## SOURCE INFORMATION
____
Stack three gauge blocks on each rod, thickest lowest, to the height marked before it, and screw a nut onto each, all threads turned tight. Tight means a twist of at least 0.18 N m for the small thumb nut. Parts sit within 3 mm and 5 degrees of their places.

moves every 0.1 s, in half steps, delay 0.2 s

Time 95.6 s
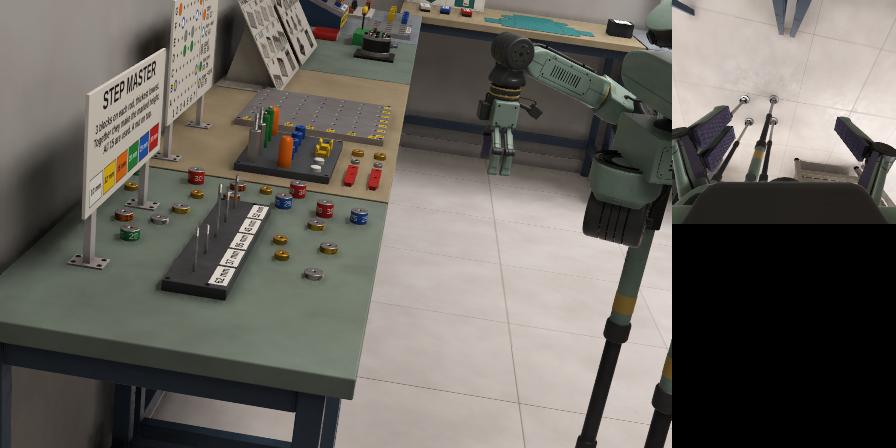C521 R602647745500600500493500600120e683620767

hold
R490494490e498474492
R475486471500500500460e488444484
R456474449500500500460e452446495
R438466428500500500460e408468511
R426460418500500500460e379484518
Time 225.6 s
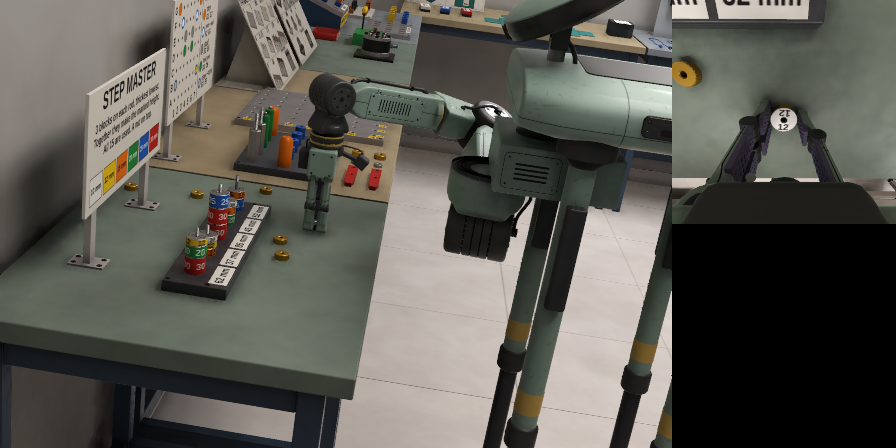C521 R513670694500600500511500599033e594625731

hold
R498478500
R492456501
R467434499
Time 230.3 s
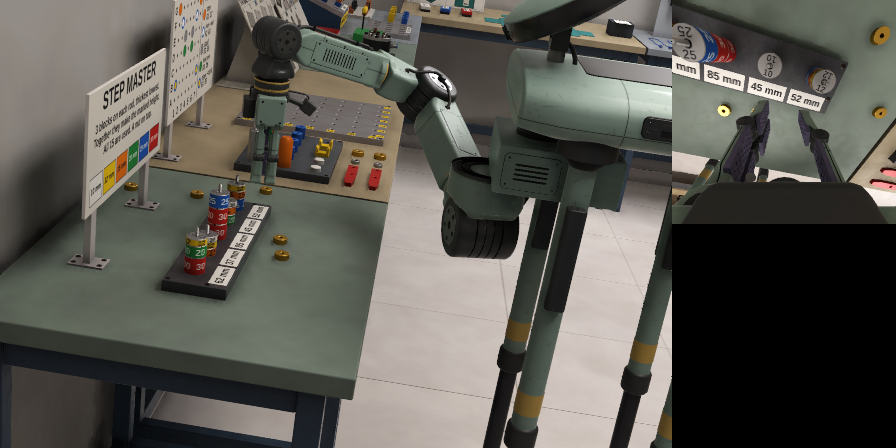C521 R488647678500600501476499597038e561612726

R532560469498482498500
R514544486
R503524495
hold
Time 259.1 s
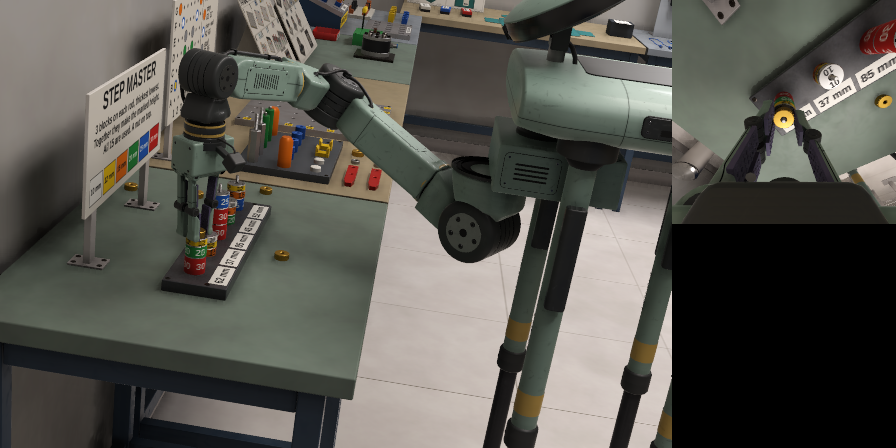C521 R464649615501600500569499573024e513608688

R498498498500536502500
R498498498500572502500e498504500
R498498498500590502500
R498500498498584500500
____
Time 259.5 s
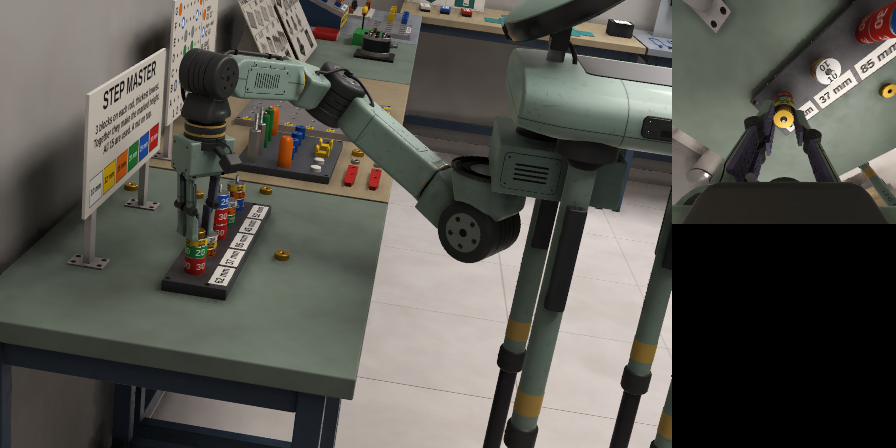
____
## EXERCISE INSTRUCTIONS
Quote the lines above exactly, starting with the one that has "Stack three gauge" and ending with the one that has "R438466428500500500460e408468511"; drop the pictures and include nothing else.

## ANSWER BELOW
Stack three gauge blocks on each rod, thickest lowest, to the height marked before it, and screw a nut onto each, all threads turned tight. Tight means a twist of at least 0.18 N m for the small thumb nut. Parts sit within 3 mm and 5 degrees of their places.

moves every 0.1 s, in half steps, delay 0.2 s

Time 95.6 s
C521 R602647745500600500493500600120e683620767

hold
R490494490e498474492
R475486471500500500460e488444484
R456474449500500500460e452446495
R438466428500500500460e408468511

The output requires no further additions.